Cyber Incident Victim: Colliers International Group

Colliers International Group, a Toronto-based commercial real estate services firm, experienced a cyberattack in November 2020. The company publicly acknowledged the incident after being confronted by IT World Canada regarding evidence of the attack posted on the dark web. A ransomware group identified as "Netfilm" (likely a misspelling of NetWalker) claimed responsibility for the breach and listed Colliers' data on their dark web leak site, indicating they had successfully exfiltrated company files prior to encryption. The listing served as proof that attackers had accessed and copied sensitive information from Colliers' systems. Despite this public evidence of data theft, Colliers declined to confirm whether ransomware was involved in the incident when questioned by media outlets. The company spokesperson verified only that a cyberattack had occurred, without providing additional technical details about the intrusion vector, scope of compromised systems, or specific data types affected. The timing of the dark web listing relative to the November attack timeline suggests the threat actors operated undetected for a period before executing their ransomware payload and exfiltration efforts.

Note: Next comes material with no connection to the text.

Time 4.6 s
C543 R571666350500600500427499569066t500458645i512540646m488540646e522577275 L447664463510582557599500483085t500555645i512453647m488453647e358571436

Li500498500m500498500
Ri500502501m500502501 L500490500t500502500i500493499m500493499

The attackers' publication of stolen data demonstrated successful network penetration and established that Colliers suffered a data breach beyond mere system encryption. The company's refusal to confirm the ransomware component contrasted with standard incident disclosure practices when faced with irrefutable evidence of data exfiltration. No details were released regarding containment measures, forensic investigations, or potential operational disruptions resulting from the attack. The absence of confirmed information about data types left stakeholders uncertain about potential exposure risks, though the ransomware group's typical targets included financial documents, client information, and corporate communications. Colliers did not disclose whether they engaged with the threat actors, paid any ransom demands, or implemented specific remediation steps following the attack. The incident highlighted ongoing challenges in corporate transparency regarding ransomware impacts, particularly when attackers publicly validate breach claims through data dumps.